Depuis une décennie, ce guitariste et chanteur d’origine camerounaise raconte le quotidien
troublé de son continent natal avec une poésie farouche, proche de celle qui habitait
Charlie Patton, Son House ou Robert Johnson dans le Vieux Sud de la Dépression. Habité
par la musique de sa langue natale, le bamiléké, Tchakounté possède le pouvoir de toucher
au plus profond ceux qui l’écoutent en appuyant ses narrations musicales sur son
expérience personnelle : l’exode rural vécu dans l’arrachement par ce fils de petit paysan
des environs de Douala, aîné d’une famille de huit enfants ; les frustrations liées à la
découverte de la brutalité du monde urbain dans le ghetto de New Bell ; l’émigration,
enfin, dans des conditions évocatrices du sort des boat people.

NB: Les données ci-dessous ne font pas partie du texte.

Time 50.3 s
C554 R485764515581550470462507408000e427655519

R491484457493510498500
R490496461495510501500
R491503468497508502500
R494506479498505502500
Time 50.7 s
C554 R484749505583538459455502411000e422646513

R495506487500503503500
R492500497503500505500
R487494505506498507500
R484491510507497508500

Comme le note avec justesse l’intéressé : « Ce que je chante dans mes chansons relève de
la même histoire que celle des pionniers du blues, déracinés des plantations du Delta et
projetés dans la violence du ghetto. » Ce constat l’aura dirigé tout naturellement vers la
musique du Mississippi, découverte par l’intermédiaire de John Lee Hooker il y a une
décennie. En l’espace de trois albums, Tchakounté s’est forgé depuis un destin de griot
africain en proposant un répertoire très personnel qui lui a permis de se produire devant les
publics les plus éclectiques, au Chicago Blues Festival comme au Paris Jazz Festival en
passant par Montréal et les grandes manifestations consacrées à la world music.

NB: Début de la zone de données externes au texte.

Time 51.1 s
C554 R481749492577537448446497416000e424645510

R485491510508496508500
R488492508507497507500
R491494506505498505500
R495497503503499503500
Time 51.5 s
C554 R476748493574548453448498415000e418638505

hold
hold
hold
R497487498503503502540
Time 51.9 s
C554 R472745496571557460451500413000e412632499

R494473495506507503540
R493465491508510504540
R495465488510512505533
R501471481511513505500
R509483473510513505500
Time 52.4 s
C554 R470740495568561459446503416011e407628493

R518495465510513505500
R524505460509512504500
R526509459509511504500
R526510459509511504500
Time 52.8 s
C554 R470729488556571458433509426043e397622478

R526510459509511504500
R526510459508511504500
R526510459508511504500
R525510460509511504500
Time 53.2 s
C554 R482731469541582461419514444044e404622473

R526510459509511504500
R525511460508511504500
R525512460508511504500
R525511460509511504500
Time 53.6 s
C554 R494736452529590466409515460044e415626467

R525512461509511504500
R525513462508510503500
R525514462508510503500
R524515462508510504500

Fort du succès, commercial et critique, de son enregistrement précédent, Roland
Tchakounté élargit encore son audience avec ce « Ndoni », véritable roman en douze
chapitres où se mêlent riffs bleus et senteurs africaines dans une atmosphère que leur
auteur voudrait plus légère. « Je ne suis pas quelqu’un de triste, affirme-t-il. Je suis même
un optimiste, mais l’optimisme, ce n’est pas la fuite. C’est au contraire regarder en face la
réalité de l’existence, sans se mentir à soi-même et sans mentir aux autres. C’est ce que je
m’applique à faire avec ma musique, en sachant que le meilleur moyen de dépasser la
souffrance est encore de l’exprimer. »
Cette philosophie de la catharsis, celle-là même qui confère au blues son universalité
depuis un siècle, se trouve au cœur de ce nouvel opus ouvert sur le monde : « Mon idée
était de créer cette fois un répertoire capable de refléter le sens de la fête propre à
l’Afrique, en allant puiser dans l’énergie magique des sonorités venues du blues et du
rock. » Cette diversité se ressent dans le contraste entre l’ambiance électrique de Fang Am,
la composition qui ouvre les premières mesures de ce road movie, et un Kemen feutré dans
lequel on perçoit en filigrane les mélodies peuls qui ont marqué l’enfance de Roland. À
mesure que se poursuit ce voyage onirique à travers l’Afrique et le Delta, sont évoqués le
sort doux amer du Premier Continent (Farafina et Bouden Ndjabou), et plus généralement
les méandres des sentiments universels qui nous animent et nous font vibrer, au-delà de la
diversité des cultures humaines. Mais s’il cherche à comprendre les raisons invisibles de la
souffrance (Mbak Tchan Yogsou Kidi), de la solitude (Adendja et Lana) ou de la peur
(Chuboula), Roland Tchakounté dévoile également une facette inédite de sa personnalité
en célébrant la force rédemptrice du sourire (Smile), le pouvoir de la liberté (Me Den
Mbwoga) et la puissance de l’espoir (Anetchana).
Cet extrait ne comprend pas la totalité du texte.